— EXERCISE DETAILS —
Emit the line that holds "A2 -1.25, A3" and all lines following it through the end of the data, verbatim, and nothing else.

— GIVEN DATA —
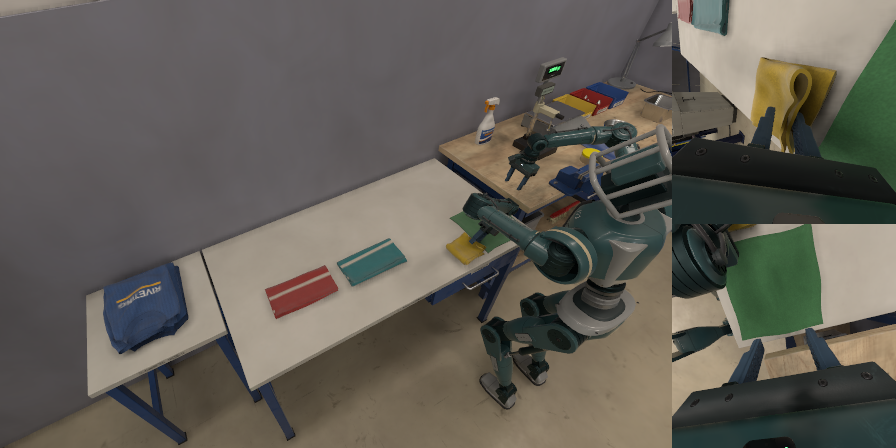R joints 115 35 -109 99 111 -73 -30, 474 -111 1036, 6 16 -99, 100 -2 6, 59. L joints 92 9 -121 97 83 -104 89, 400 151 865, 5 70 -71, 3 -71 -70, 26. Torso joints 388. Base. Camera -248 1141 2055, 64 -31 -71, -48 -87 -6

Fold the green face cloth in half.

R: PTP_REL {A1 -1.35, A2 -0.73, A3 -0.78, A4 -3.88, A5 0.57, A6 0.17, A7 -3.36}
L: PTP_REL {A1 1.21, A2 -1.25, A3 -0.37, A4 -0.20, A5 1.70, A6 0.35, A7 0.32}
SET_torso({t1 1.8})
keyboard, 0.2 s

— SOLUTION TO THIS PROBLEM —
L: PTP_REL {A1 1.21, A2 -1.25, A3 -0.37, A4 -0.20, A5 1.70, A6 0.35, A7 0.32}
SET_torso({t1 1.8})
keyboard, 0.2 s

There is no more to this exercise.